Nel terreno dietro le palazzine di Secondigliano, nel mese di settembre 1971 vennero ad abitare gli zingari.
Gli zingari viaggiano sempre, si portano dietro la loro casa, come le lumache. Non si sa da dove vengono, ne dove vanno, parlano diverso da noi: sono una gente diversa.
In mezzo al terreno gli zingari misero le loro roulotte, in cerchio, così fecero una specie di accampamento, poi cominciarono una grande festa.
La gente credeva che gli zingari fossero una specie di selvaggi e andavano a guardarli come bestie rare.
C'erano delle vecchie che dicevano di saper leggere la sorte nella mano e così facevano fessa la gente.
Le donne andavano a farsi leggere la mano e le zingare dicevano che nella mano c'era scritta una disgrazia e chiedevano dei soldi per cacciare quella disgrazia.
Le donne andavano a farsi leggere la mano e pagavano per farsi togliere le disgrazie e poi dicevano che gli zingari sono imbroglioni. Ma gli zingari invece sono una gente diversa che non ha una casa e viaggiano sempre e dove arrivano lavorano come possono per campare.
Quando gli zingari si misero nel terreno di Secondigliano cominciarono a fare una grande festa.

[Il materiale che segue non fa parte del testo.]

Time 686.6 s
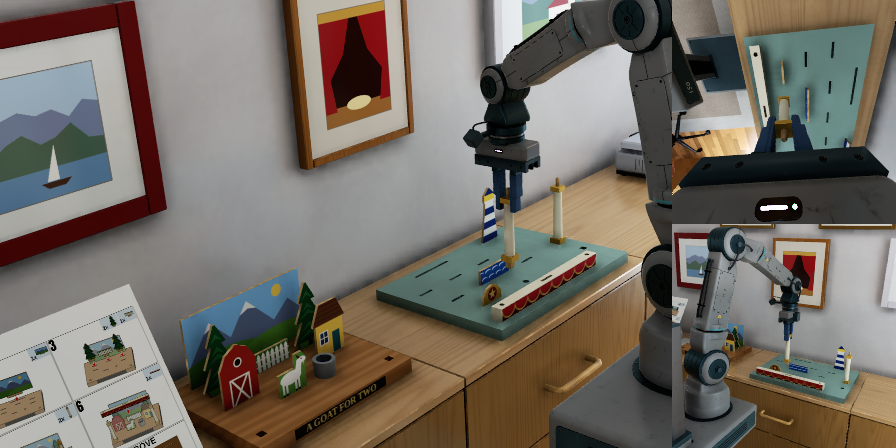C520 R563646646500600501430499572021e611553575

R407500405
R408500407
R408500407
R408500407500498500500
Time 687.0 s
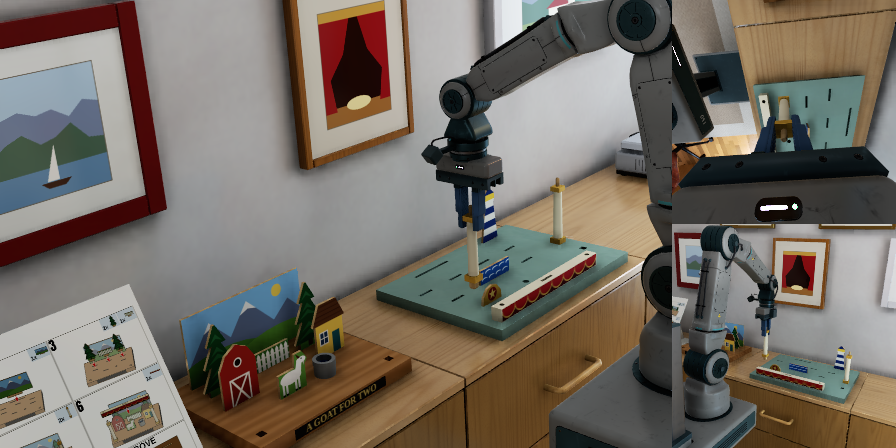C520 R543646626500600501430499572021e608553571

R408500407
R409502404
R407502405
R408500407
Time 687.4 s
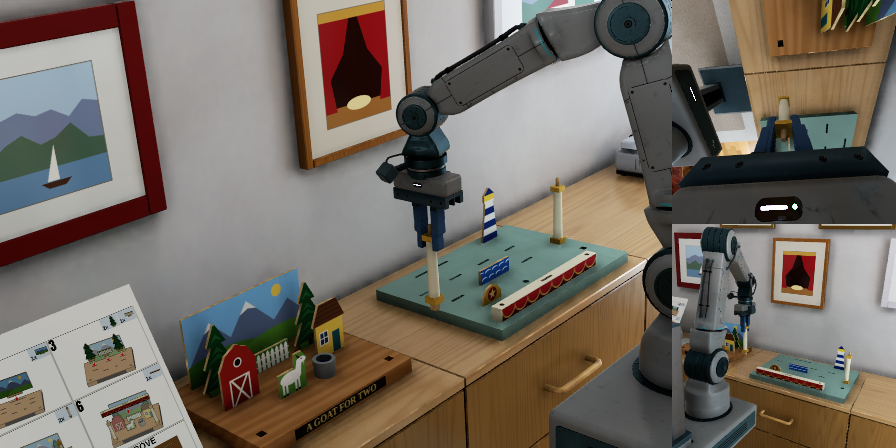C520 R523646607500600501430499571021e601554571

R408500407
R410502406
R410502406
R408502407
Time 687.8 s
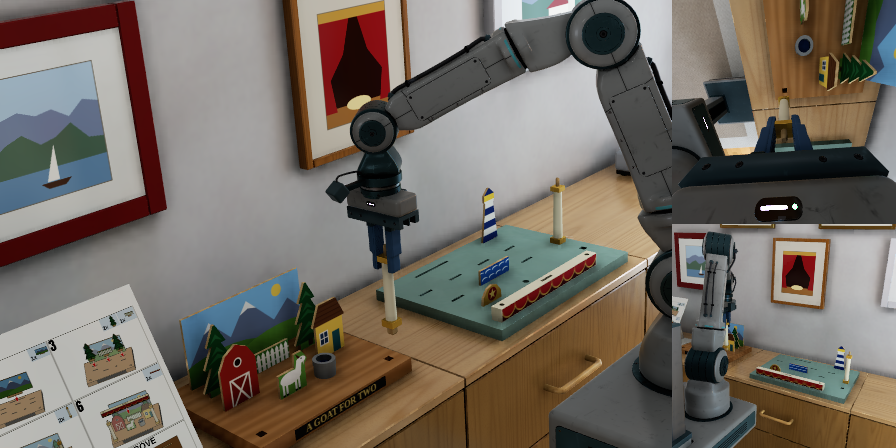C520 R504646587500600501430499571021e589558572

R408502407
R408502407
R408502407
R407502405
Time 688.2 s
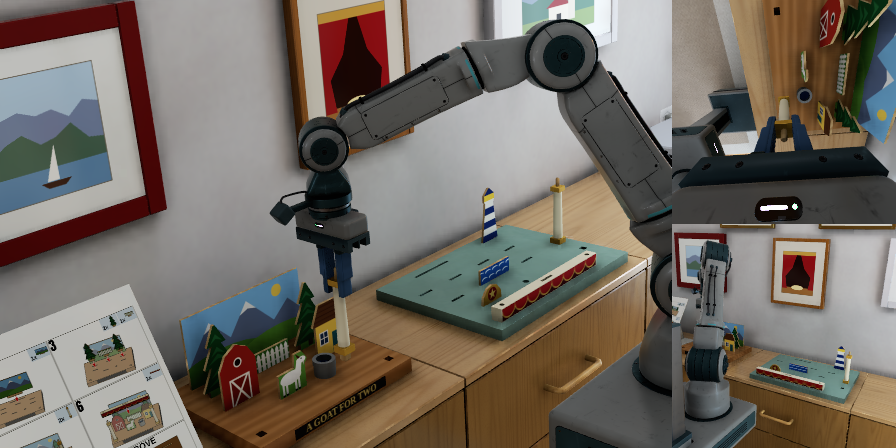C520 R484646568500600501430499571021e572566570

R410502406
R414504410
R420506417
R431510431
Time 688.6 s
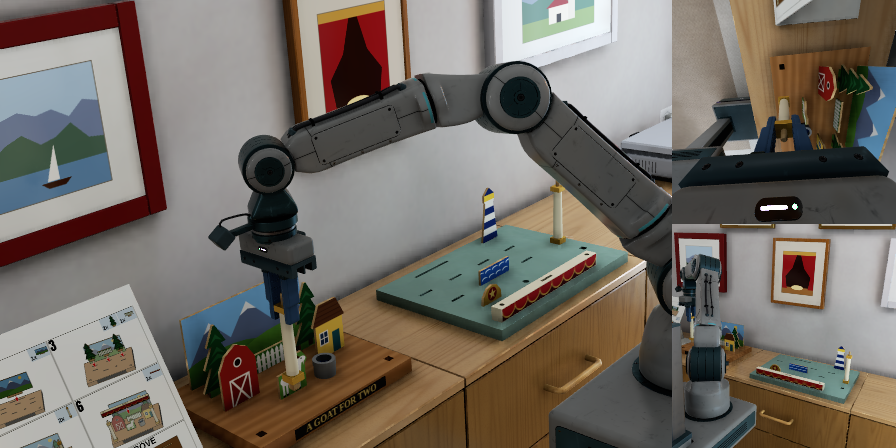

La gente andava a guardare, ma gli zingari non si sfastidiavano e continuavano a leggere le mani, a bere il vino e a ballare. Sembravano contenti come non era mai nemmeno la gente di Secondigliano durante la festa di S. Pietro e Paolo.
In mezzo agli zingari ce n'erano due che erano della Jugoslavia.
Erano due giovani sposati da poco e si volevano bene. Alla festa erano i più allegri di tutti e quelli che li vedevano si sentivano contenti.
Gli zingari facevano festa perché un ragazzo molto malato era stato guarito per miracolo e loro volevano far vedere a tutti che erano contenti e grati a Dio.
Questa è una bella cosa, fare festa per ringraziare Dio. La gente del rione si sentiva attirata a starli a guardare, non sapevano perché.
A un lungo tavolo stavano seduti i capi e gli anziani di quel gruppo di zingari e forse quelli che andavano a guardare invidiavano gli zingari, perché loro avevano un capo e invece essi non ne avevano nessuno. O forse si ricordavano di quando anche loro stavano al paese, in campagna e anche là si facevano ogni tanto delle belle feste, quando si ammazzava il porco, e tutti erano contenti.
Adesso invece proprio contenti non erano. Avevano una casa popolare, ma gli sembrava che non fosse casa loro, e invidiavano gli zingari che casa non ne avevano ad erano di casa ovunque. E si vendicavano dicendo che gli zingari erano ladri e imbroglioni mentre invece erano solo poveri.
Sentivano che gli zingari erano diversi, si portavano con loro la loro storia e di loro non si sapeva niente.
In un mondo che vive sull'invidia e la sicurezza, che si affanna a cercare la ricchezza, gli zingari ci ricordano che non è la nostra casa, questo mondo, e che solo se non abbiamo casa in nessun posto ci sentiremo di casa ovunque perché sapremo sempre che la nostra casa è in un altro mondo.
La vita degli zingari è come quella di Gesù, che non aveva una casa sua ma sapeva dare la gioia a tutti quelli che incontrava per le strade del mondo.


Scuola 128, 9-28 ottobre 1971.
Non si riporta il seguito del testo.